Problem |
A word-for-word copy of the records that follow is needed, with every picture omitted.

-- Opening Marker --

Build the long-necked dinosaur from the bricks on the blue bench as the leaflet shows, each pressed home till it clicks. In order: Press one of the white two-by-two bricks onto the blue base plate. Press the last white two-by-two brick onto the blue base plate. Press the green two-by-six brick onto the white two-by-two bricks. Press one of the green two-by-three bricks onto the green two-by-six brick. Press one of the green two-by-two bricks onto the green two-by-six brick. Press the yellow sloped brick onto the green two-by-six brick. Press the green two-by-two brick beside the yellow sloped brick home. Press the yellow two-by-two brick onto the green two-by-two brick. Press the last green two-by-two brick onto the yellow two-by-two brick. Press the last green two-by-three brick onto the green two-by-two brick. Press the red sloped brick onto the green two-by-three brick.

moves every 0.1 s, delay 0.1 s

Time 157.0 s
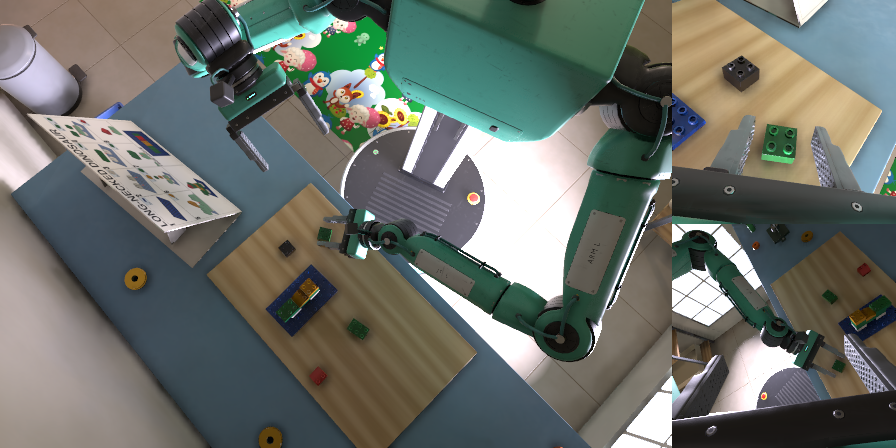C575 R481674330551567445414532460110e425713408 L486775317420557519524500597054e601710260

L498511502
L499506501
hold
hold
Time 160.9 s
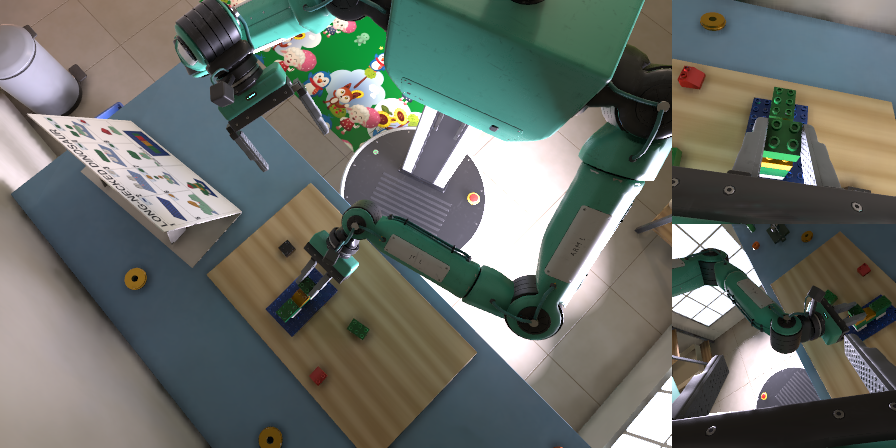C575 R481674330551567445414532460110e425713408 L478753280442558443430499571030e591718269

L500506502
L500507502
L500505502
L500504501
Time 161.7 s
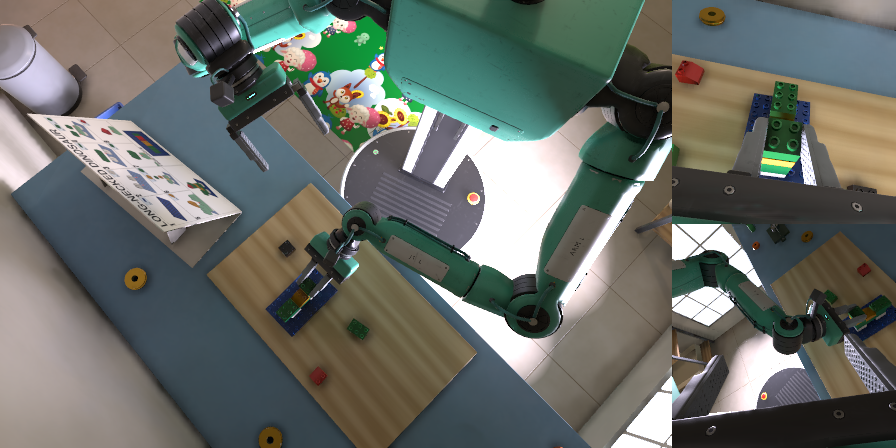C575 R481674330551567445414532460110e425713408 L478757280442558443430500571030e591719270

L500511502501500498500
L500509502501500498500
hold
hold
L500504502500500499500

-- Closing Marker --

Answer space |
Build the long-necked dinosaur from the bricks on the blue bench as the leaflet shows, each pressed home till it clicks. In order: Press one of the white two-by-two bricks onto the blue base plate. Press the last white two-by-two brick onto the blue base plate. Press the green two-by-six brick onto the white two-by-two bricks. Press one of the green two-by-three bricks onto the green two-by-six brick. Press one of the green two-by-two bricks onto the green two-by-six brick. Press the yellow sloped brick onto the green two-by-six brick. Press the green two-by-two brick beside the yellow sloped brick home. Press the yellow two-by-two brick onto the green two-by-two brick. Press the last green two-by-two brick onto the yellow two-by-two brick. Press the last green two-by-three brick onto the green two-by-two brick. Press the red sloped brick onto the green two-by-three brick.

moves every 0.1 s, delay 0.1 s

Time 157.0 s
C575 R481674330551567445414532460110e425713408 L486775317420557519524500597054e601710260

L498511502
L499506501
hold
hold
Time 160.9 s
C575 R481674330551567445414532460110e425713408 L478753280442558443430499571030e591718269

L500506502
L500507502
L500505502
L500504501
Time 161.7 s
C575 R481674330551567445414532460110e425713408 L478757280442558443430500571030e591719270

L500511502501500498500
L500509502501500498500
hold
hold
L500504502500500499500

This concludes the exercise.